L
|
a
teología que encontramos en la vida de los santos, más bien fruto de un
contacto directo con lo divino que de apacibles horas de erudita investigación, suele llevar la hondura y la fuerza de lo vivido y experimentado, lo que le
otorga especial autoridad y valor. Lo he podido experimentar al leer unas palabras de San Josemaría Escrivá en las que da razón de su preferencia por
la celebración de la Misa ad Orientem
o de espaldas a los fieles. Son palabras recogidas de uno de esos tantos
coloquios que tuvo en 1973 con ocasión de la Convivencia anual de
Semana Santa, celebrada en Roma con la participación de jóvenes provenientes de
todo el mundo. Años de intenso dolor por la situación de crisis en la Iglesia y
de abusos sin límites en el campo litúrgico y doctrinal.
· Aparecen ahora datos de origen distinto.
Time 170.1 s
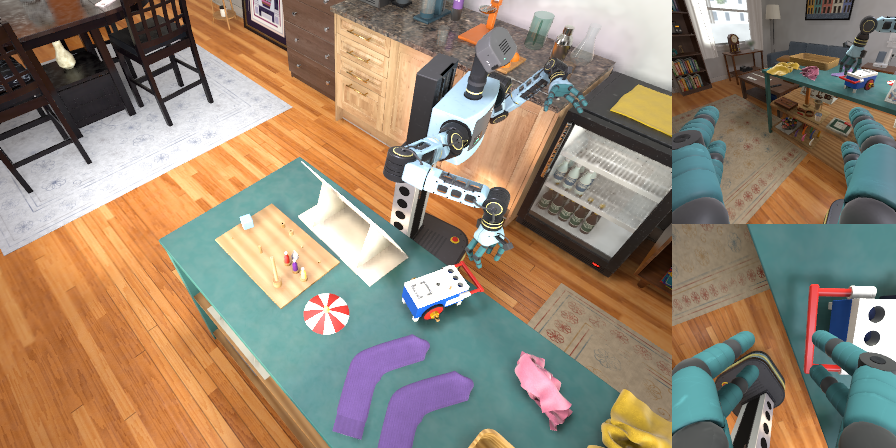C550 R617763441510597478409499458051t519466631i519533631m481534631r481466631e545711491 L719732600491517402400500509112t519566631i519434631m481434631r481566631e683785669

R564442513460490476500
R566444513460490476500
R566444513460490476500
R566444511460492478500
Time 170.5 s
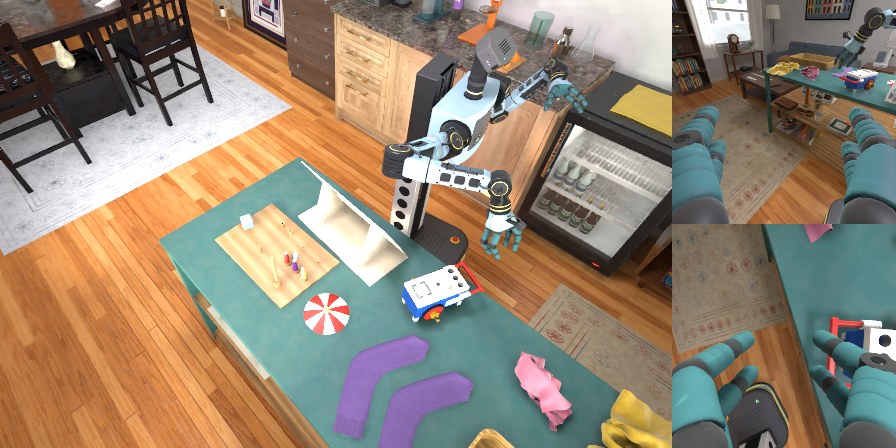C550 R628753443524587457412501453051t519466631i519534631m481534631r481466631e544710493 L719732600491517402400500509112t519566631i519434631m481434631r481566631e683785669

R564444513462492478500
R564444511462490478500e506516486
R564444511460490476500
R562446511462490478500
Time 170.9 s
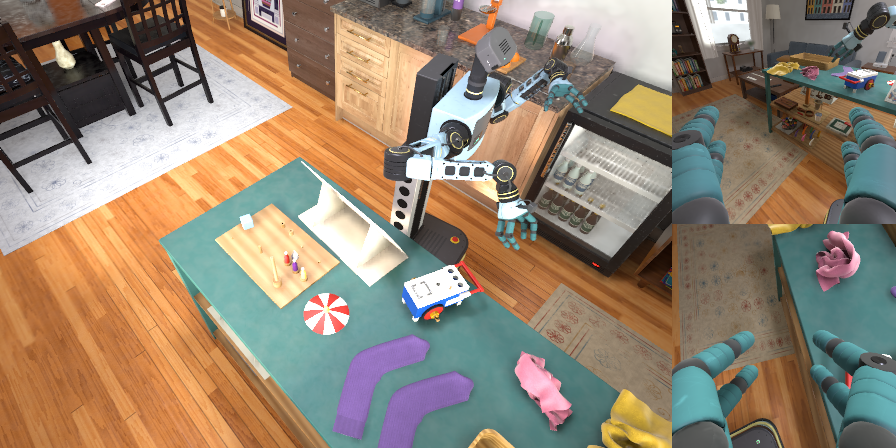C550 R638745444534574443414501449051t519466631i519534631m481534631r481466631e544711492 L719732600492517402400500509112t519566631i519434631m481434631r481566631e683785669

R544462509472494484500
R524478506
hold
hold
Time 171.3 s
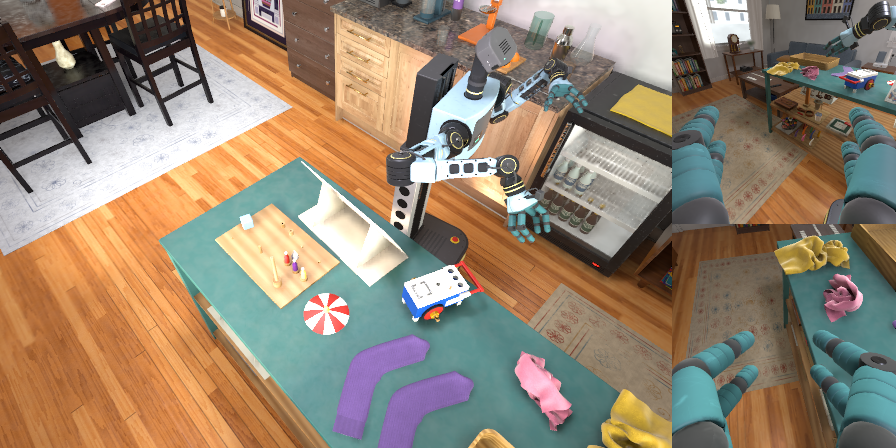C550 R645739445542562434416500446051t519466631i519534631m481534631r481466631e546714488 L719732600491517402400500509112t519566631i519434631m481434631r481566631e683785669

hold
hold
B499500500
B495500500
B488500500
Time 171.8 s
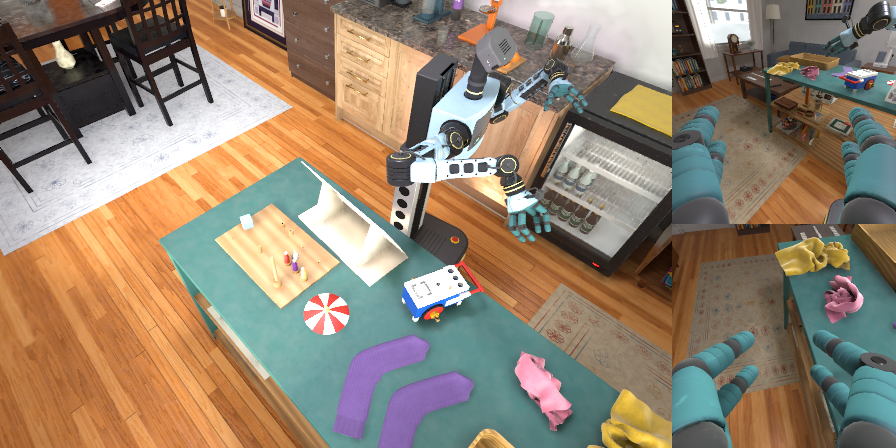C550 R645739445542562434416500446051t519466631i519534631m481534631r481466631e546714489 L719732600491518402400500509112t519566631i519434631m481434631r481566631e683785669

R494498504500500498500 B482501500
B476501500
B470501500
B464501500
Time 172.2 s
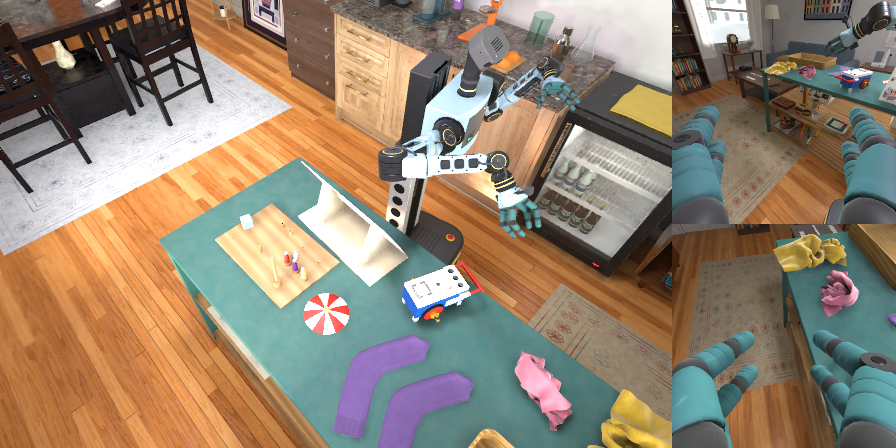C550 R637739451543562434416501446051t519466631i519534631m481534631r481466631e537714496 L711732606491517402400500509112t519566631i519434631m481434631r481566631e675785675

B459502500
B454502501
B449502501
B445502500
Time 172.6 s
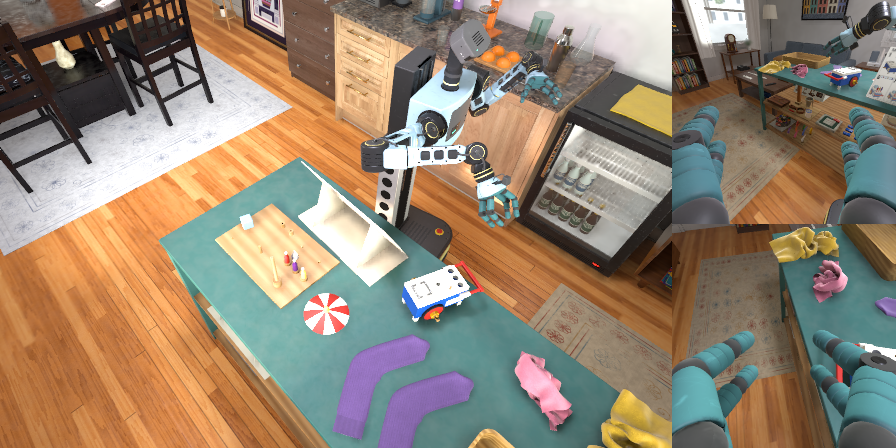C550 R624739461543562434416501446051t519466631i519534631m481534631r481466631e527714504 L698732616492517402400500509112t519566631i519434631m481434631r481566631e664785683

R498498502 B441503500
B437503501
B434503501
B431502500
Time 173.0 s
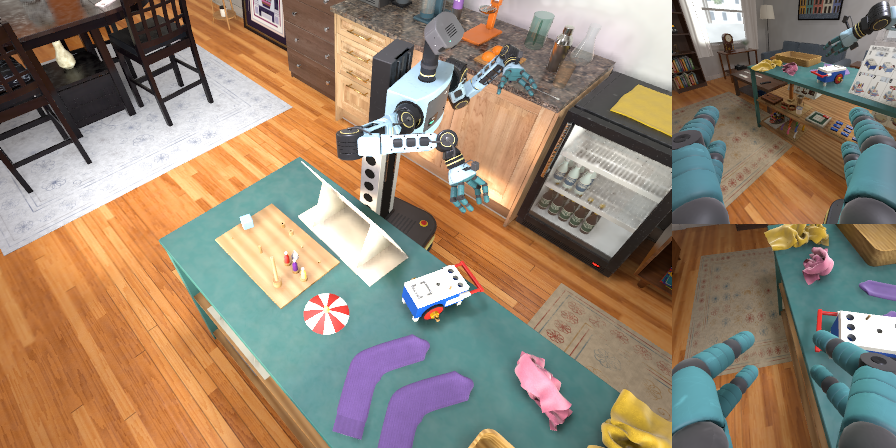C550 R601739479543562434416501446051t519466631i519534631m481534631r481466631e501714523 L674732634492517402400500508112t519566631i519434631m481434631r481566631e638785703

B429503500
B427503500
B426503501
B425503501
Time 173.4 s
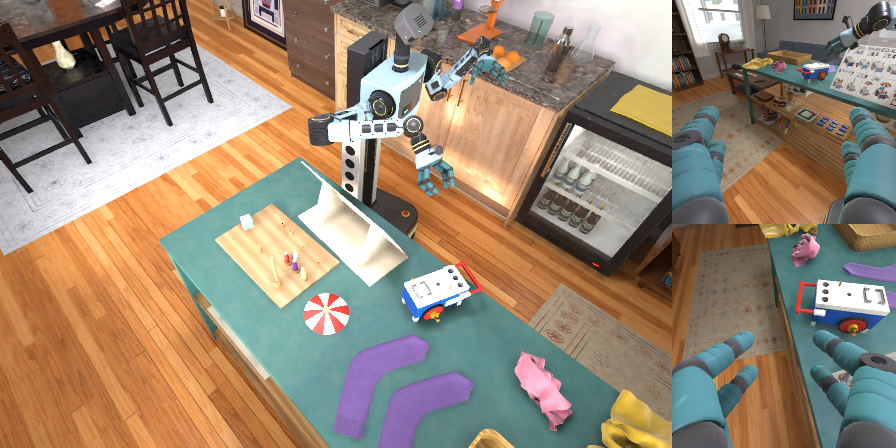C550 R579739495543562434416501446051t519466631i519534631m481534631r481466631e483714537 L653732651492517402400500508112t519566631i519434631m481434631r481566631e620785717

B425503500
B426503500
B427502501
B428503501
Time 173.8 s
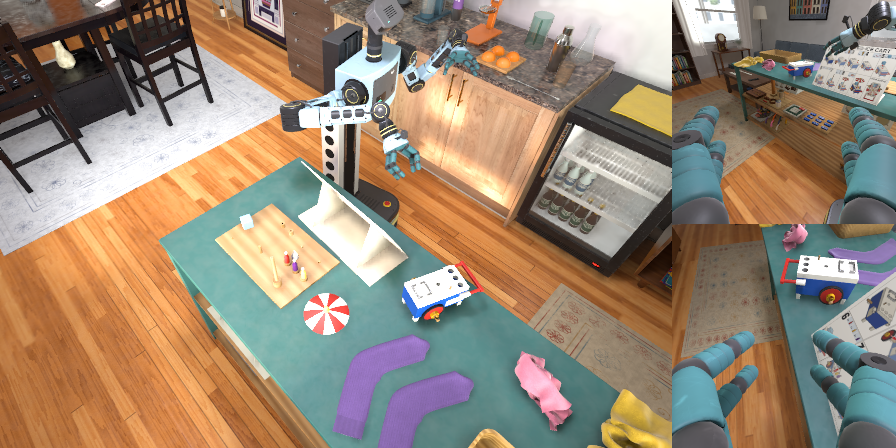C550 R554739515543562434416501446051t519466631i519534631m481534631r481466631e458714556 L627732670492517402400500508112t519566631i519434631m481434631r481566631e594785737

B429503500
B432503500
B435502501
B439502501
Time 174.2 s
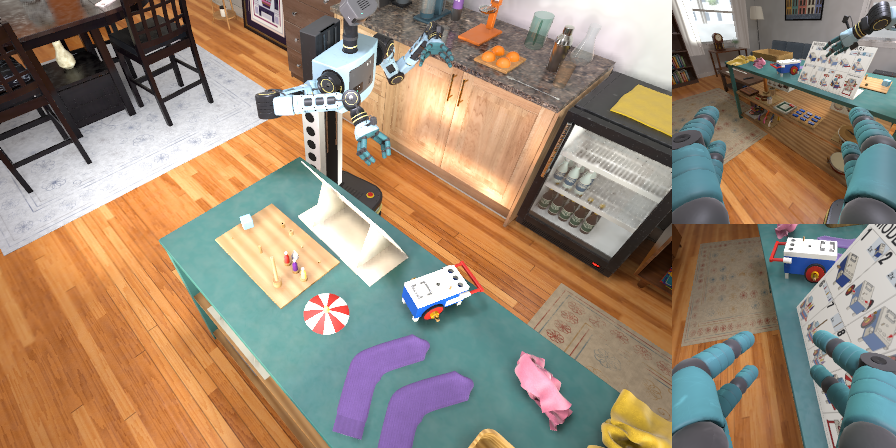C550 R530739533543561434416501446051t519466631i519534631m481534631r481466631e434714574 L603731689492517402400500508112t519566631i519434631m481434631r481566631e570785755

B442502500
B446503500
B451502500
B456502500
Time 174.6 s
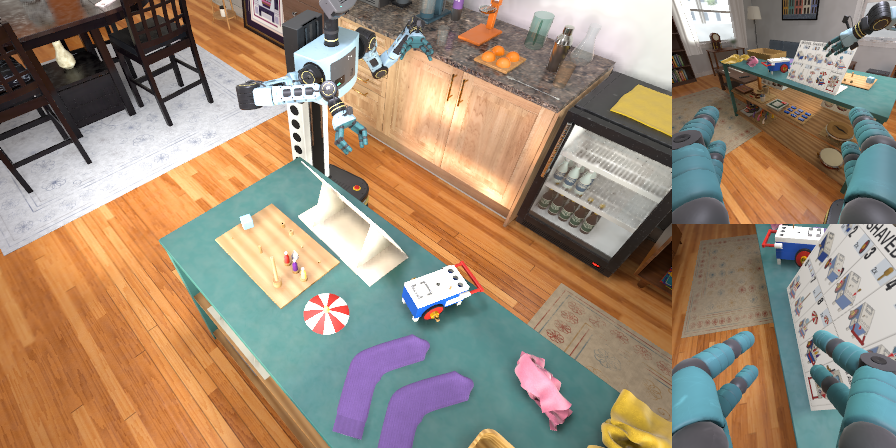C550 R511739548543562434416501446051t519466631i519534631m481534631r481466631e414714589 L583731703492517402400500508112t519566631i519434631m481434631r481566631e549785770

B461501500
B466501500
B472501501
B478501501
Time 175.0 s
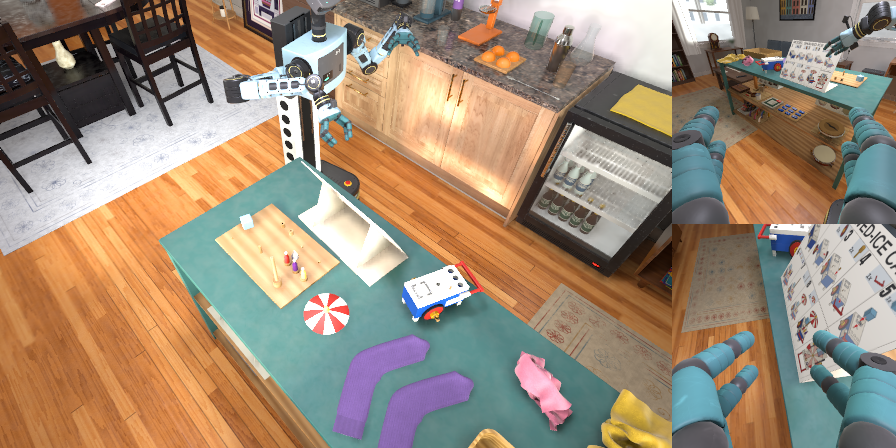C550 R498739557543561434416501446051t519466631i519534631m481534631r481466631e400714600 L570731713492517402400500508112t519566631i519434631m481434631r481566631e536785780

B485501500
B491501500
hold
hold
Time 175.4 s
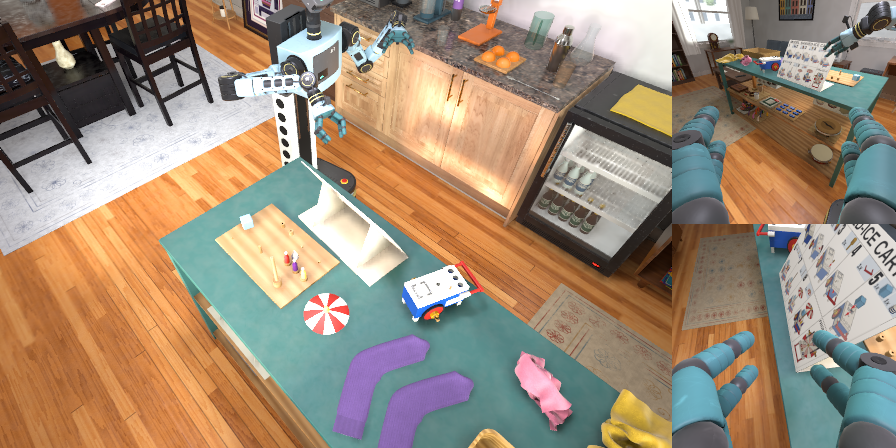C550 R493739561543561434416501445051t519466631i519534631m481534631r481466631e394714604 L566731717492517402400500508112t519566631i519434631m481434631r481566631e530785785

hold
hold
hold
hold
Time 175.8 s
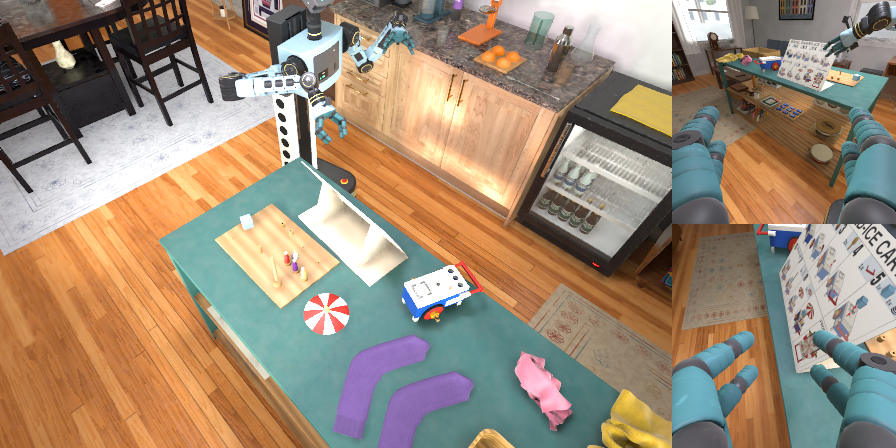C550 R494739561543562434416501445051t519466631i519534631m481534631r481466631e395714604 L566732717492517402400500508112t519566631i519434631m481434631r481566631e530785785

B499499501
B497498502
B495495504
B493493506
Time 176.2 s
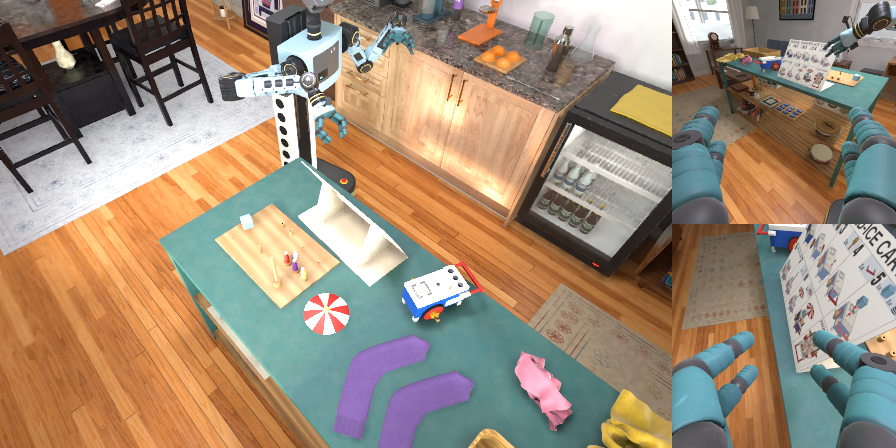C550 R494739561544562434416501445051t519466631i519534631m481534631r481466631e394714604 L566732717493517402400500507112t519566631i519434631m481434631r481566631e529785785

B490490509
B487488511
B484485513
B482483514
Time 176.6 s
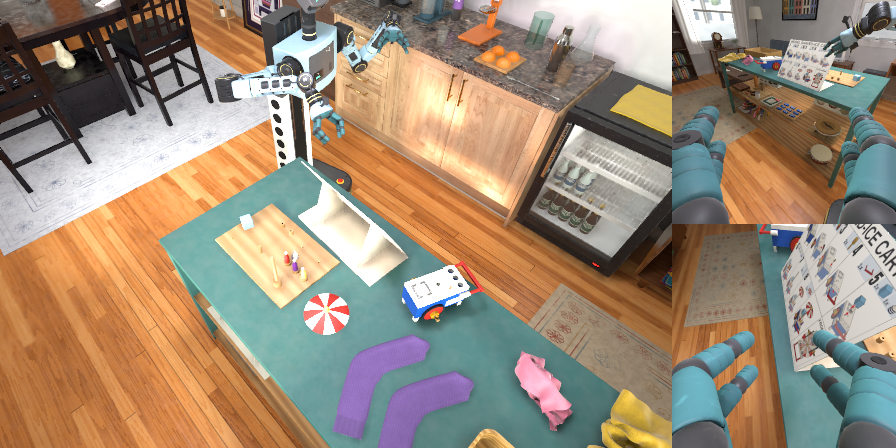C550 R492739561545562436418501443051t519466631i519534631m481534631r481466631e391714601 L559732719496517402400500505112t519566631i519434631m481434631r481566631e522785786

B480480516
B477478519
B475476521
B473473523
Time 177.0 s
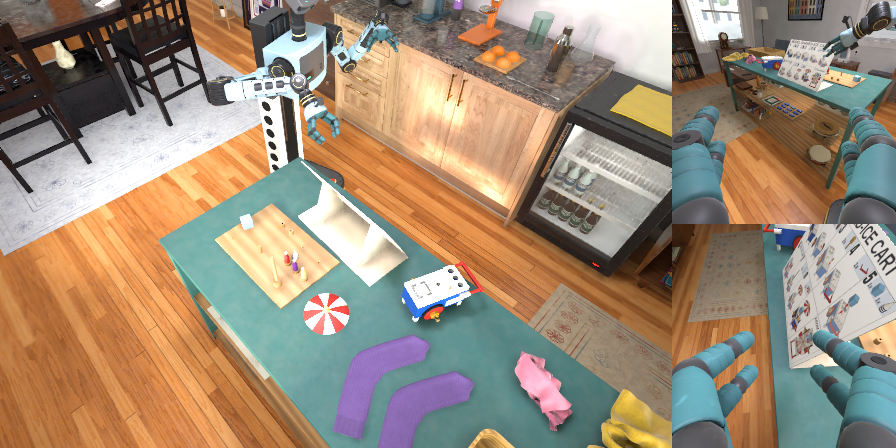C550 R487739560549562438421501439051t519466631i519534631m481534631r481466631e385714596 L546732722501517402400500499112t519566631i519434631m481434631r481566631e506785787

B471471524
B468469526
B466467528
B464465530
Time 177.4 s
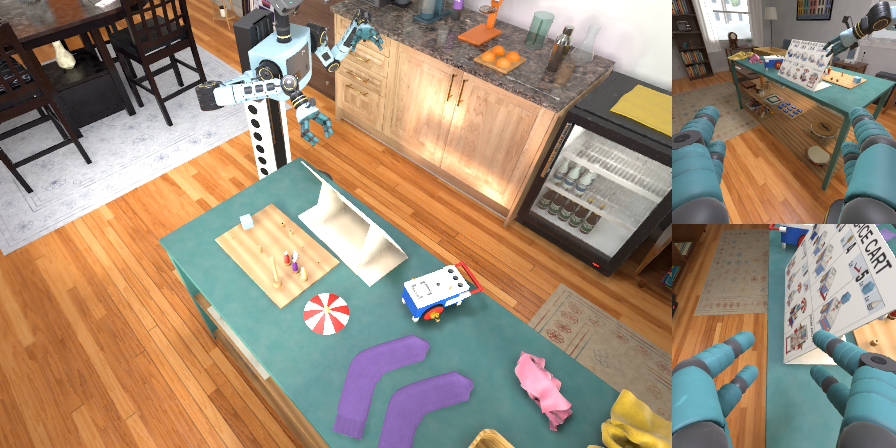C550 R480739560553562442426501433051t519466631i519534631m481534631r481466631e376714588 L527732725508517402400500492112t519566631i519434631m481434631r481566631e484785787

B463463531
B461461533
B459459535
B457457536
Ahora bien, respondiendo
a una pregunta sobre cómo sacar más provecho espiritual de la santa Misa,
señaló: «Primero, oyéndola con mucha veneración, preparándola quizá con un
misalito pequeño, aunque sea antiguo, para darte cuenta de que la Santa Misa es
la renovación incruenta del Sacrifico divino del Calvario. ¡Nada de cenas ni de
comidas! El sacerdote es Cristo. Cuando yo estoy en el altar no soy presidente
de nada: soy el mismo Cristo; le presto mi pobre cuerpo y mi voz. Por esto,
cogiendo el Pan, digo: esto es mi Cuerpo. Y tomando el Cáliz del vino, digo:
esta es mi Sangre. Es muy hermoso que el sacerdote esté de espaldas a los
fieles: porque no podemos, con nuestra pobre cara humana, representar la faz
divina de Jesucristo».
Advierto en estas palabras un novedoso y sugerente argumento teológico a
favor de la celebración ad orientem. En efecto, además de la dimensión cósmica de la liturgia –aspecto tan querido de Benedicto
XVI– que hace razonable que todos oren en una misma dirección, precisamente hacia
el lugar por donde sale el «Sol de Justicia», Cristo, luz del mundo y del cosmos;
además de su dimensión escatológica, por la que toda celebración es obviam Sponso, al encuentro del Esposo, y
que invita a que todos oren en dirección a un mismo horizonte desde el cual se espera la venida del
Amado, San Josemaría nos presenta una tercera dimensión que me atrevería a llamar «mística»: hay que perderse a uno mismo para poder adentrarse en la ofrenda de Cristo. Cuando el sacerdote consagra el
Cuerpo y la Sangre de Nuestro Señor, solo puede hacerlo si actúa in persona Christi, y de manera tal, que hasta su misma condición
de instrumento queda reducida a su mínima expresión; así lo sugiere Santo
Tomás en S. Th., III, q. 78, a.1, c. En ningún otro sacramento se da una identificación
tan plena entre Cristo y el sacerdote como en la celebración de la Eucarística, identificación exigida por la naturaleza misma del sacramento.
Con
esta realidad teológica parece sintonizar muy bien la exigencia de que la
persona humana del celebrante, y en especial su rostro, permanezca en cierto modo velado y
oculto, para que aparezca con plena luminosidad a los ojos de
la fe el rostro del Sacerdote principal y de la principal Víctima: Jesucristo,
Señor y Dios nuestro. El Sacerdote que celebra de espaldas a los fieles,
revestido de en una hermosa casulla, susurrando en voz baja las plegarias del
Canon, crea una atmósfera mucho más propicia para encontrar y adorar a Cristo
que aquel sacerdote que desde la mesa-altar impone su corporeidad, tantas veces
descuidada, o dificulta el recogimiento con su vozarrón estridente. Creo que están profundamente equivocados los
que sugieren que la celebración de espaldas al pueblo encerraría algún tipo de desapego o indiferencia hacia la asamblea litúrgica. Es
exactamente lo contrario; se trata de una manifestación de fina caridad que
busca facilitar la unión con Cristo a quienes asisten al Santo Sacrificio. Además, conviene no olvidar que la sobreexposición del celebrante también tiene sus riesgos, entre ellos, la vanidad de
un protagonismo indebido.
Concluyo estas consideraciones recordando la respuesta que un joven y promisorio pianista dio a su entrevistador, cuando este le preguntó sobre su futuro musical: «Yo, como intérprete, quiero desaparecer: meterme tanto en la música
que termine no siendo yo. Eso es lo ideal para mí. Es lo que busco: casi
desaparecer. Desaparecer». Con cuanta mayor razón deberá intentarlo quien tiene la misión de interpretar a Cristo mismo.